The alternative would be to stay with only constant strings and with the possible optimization to re-use the existing BlockInfo from he FeatureInfo and access it via index, avoiding the construction of new instances for each block* call.

leonard84 avatar May 31 '24 10:05 leonard84

@szpak FWIW, you can probably get away with using a single instance of each and a ThreadLocal to share the data from the interceptor to the listener.

Trying to use ThreadLocal was failing with strange effect at first and in the end, it turned out that my original problem with "wrong iteration" was caused by the fact, I was not removing the block listener added in the iteration interceptor. As a result, in the second iteration 2 listeners were called (and checking the iteration index worked as a workaround)...

In the end, I can use just one block listener without any iteration index checking. Thanks.

https://github.com/szpak/spock-jpa-flush-enforcer/compare/preview2...preview3?expand=1

szpak avatar May 31 '24 16:05 szpak

@szpak you should just register the blocklister once for the feature where you add the interationInterceptor instead of adding/removing it every time. Otherwise, you'll run into problems in parallel execution mode.

leonard84 avatar May 31 '24 16:05 leonard84

@szpak you should just register the blocklister once for the feature where you add the interationInterceptor instead of adding/removing it every time. Otherwise, you'll run into problems in parallel execution mode.

Thanks, fixed: https://github.com/szpak/spock-jpa-flush-enforcer/commit/bb830e1bc2297b07fab1e7a24edef70d42261b48

szpak avatar May 31 '24 18:05 szpak

Regarding GString in labels, I do not have a strong opinion. It might be useful for (more) fancy reporting, so some people might be delighted. On the other hand, I don't know how my (performance) impact it will have.

It would be a potential breaking change, although the impact should be negligible.

Some people might use it as a informal (and broken) placeholders. However, it should be easy to fix.

Btw, could we reuse BlockInfo if no GString is detected, and create a new instance only if an evaluation is needed?

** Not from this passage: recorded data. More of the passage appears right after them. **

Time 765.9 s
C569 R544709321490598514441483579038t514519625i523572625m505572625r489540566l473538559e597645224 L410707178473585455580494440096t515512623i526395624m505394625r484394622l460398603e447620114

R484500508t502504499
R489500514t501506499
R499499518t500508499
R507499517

szpak avatar Jun 03 '24 20:06 szpak

Btw, could we reuse BlockInfo if no GString is detected, and create a new instance only if an evaluation is needed?

Maybe, with increased complexity.

leonard84 avatar Jun 05 '24 21:06 leonard84

I have no real preference in any way for or against the GString support.

How about we go with the existing behavior, and if someone wants the GString support in the future, we can still make the break?

AndreasTu avatar Jun 06 '24 15:06 AndreasTu

@renatoathaydes do you have any comments about the new listeners?

I am a bit out of the loop. But this sounds very useful to me.

renatoathaydes avatar Jun 20 '24 15:06 renatoathaydes

@renatoathaydes, please take a look at the new BlockListener and ErrorInfo interfaces.

I guess you are going to be one of the prime users of this feature, so if you have any comments, now would be the best time to address them.

leonard84 avatar Jun 23 '24 17:06 leonard84

@leonard84 oh I see. I will try to checkout this code and get spock-reports to use the new feature, I suppose that will let me fix https://github.com/renatoathaydes/spock-reports/issues/242 and maybe even https://github.com/renatoathaydes/spock-reports/issues/89?

renatoathaydes avatar Jun 25 '24 08:06 renatoathaydes

@renatoathaydes, did you have a chance to take a look?